Conservative, nonsurgical treatments are typically recommended first, and are extremely effective. Conservative treatments include medication, physical therapy, and corticosteroid injections. One or all may be used to treat your bone spur symptoms.

  • Commonly used medications:
    • Over the counter medications, such as Advil or Tylenol, may be used to treat your pain if symptoms are mild or moderate.
    • Muscle relaxers, such as Flexeril or Skelaxin, are used to treat spasm often associated with bone spurs.
    • Nerve membrane stabilizers, such as Neurontin or Lyrica, help reduce the irritability of nerves that are pinched by bone spurs.
    • Opioids are used when pain symptoms are severe. Often, they are prescribed for short term use and are only used as a last resort if nothing else is helping with the pain
  • Physical Therapy: Physical therapists can perform manual therapy and provide you with a program of stretching and exercises to help alleviate your symptoms more quickly than with just rest and medication alone. Physical Therapy may be prescribed in conjunction with other treatments such as pain medication and/or injections to help with your symptoms.
  • Steroid Injections: A physician performs an image guided injection into the specific area of the joint or spine thought to be the location of your bone spur and pain. Common places steroid injections are performed are at the AC (acromioclavicular) joint of the shoulder, the suspected location of a heel spur on the calcaneus (heel), the joint space between the tibia and femur at the knee, and/ or the nerve root exiting the spinal cord. While corticosteroids do not remove or “fix” the bone spur, they do help decrease the pain and inflammation surrounding the tissues.

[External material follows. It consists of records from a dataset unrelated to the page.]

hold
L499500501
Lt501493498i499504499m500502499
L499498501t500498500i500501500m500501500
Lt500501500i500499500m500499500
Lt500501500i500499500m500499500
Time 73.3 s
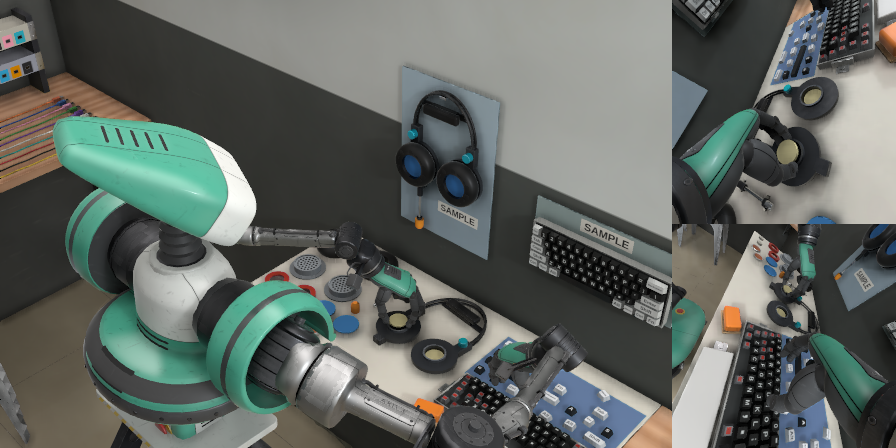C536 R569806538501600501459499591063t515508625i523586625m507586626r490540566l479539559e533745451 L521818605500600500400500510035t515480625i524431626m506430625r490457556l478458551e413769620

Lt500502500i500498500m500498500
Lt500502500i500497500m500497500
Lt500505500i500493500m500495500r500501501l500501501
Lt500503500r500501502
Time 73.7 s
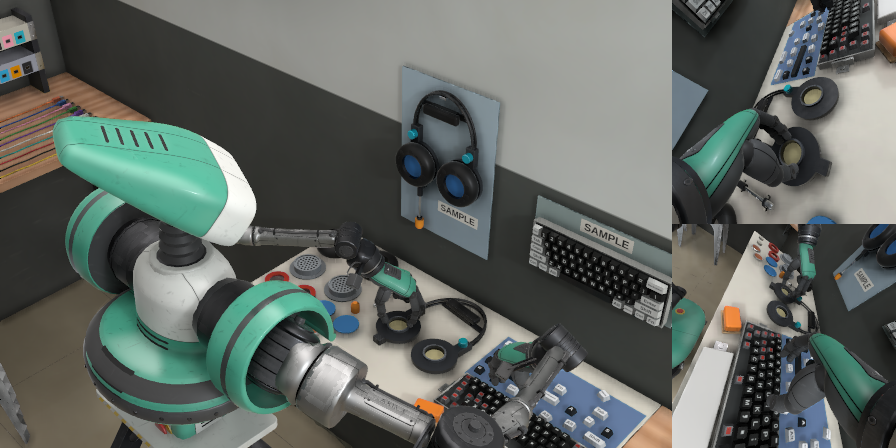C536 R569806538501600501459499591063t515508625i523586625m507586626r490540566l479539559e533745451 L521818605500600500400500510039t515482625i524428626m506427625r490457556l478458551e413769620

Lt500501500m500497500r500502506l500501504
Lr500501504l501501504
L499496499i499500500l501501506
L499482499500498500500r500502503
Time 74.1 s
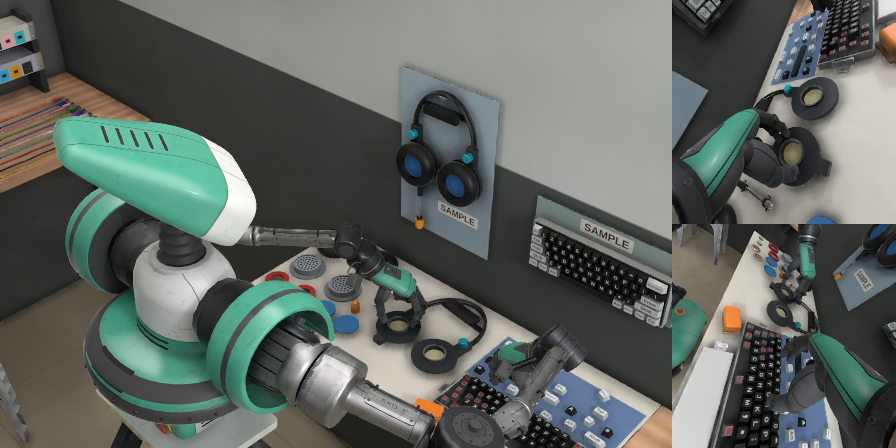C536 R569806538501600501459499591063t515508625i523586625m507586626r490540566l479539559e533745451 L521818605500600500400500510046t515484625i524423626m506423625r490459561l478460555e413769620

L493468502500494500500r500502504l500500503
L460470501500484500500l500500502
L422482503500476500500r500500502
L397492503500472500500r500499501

  • Surgery: If symptoms do not improve with conservative treatment or the patient is experiencing progressing pain and neurological impairment due to bone spurs, surgical intervention is indicated. Surgical Intervention includes:
    • Sub-acromial decompression: A surgery where the bone spur or hook in the acromion of the shoulder is shaved down or removed to create space, thereby reducing shoulder impingement.

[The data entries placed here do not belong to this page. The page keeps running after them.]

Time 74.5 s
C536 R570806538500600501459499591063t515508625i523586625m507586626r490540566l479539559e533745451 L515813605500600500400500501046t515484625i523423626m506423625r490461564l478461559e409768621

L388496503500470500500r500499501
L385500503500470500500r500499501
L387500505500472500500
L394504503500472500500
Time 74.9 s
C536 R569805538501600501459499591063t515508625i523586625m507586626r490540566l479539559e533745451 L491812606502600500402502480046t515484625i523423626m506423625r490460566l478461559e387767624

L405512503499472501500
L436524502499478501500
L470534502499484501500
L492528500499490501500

    • Total Joint Replacement: When osteoarthritic changes, including bone spurs, are severe enough to significantly impair a patient’s mobility and quality of life, a total joint replacement may be performed. They are commonly performed at the hip, knee, and more recently, the shoulder and ankle. Joint replacement can also be performed in the spine, but more often this involves fusion of the intervertebral joints, not replacement.
    • Heel spur removal: Rarely when plantar fasciitis caused by a heel spur does not improve with conservative measures, surgery to remove the heel spur from the calcaneus is performed. This is sometimes preformed in conjunction with the release of the plantar fascia of the foot to fully alleviate symptoms.
    • Laminectomy: Spinal stenosis is often caused by osteoarthritic changes in the spine, including bone spurs in the nerve root canal. During a laminectomy, a portion of the vertebrae known as the lamina is removed to allow the nerve root more room to exit the spine. Synonymous with spinal decompression surgery.

Summary

Bone spurs result from degenerative wear and tear to your joints. They can occur anywhere in the body, but they are commonly found in the shoulders, hips, knees, feet, and spine. Most cases of bone spurs can be treated with conservatively with medication, injections, and / or physical therapy. Surgery is usually not necessary, but it can be highly effective in severe cases that do not improve with other treatments.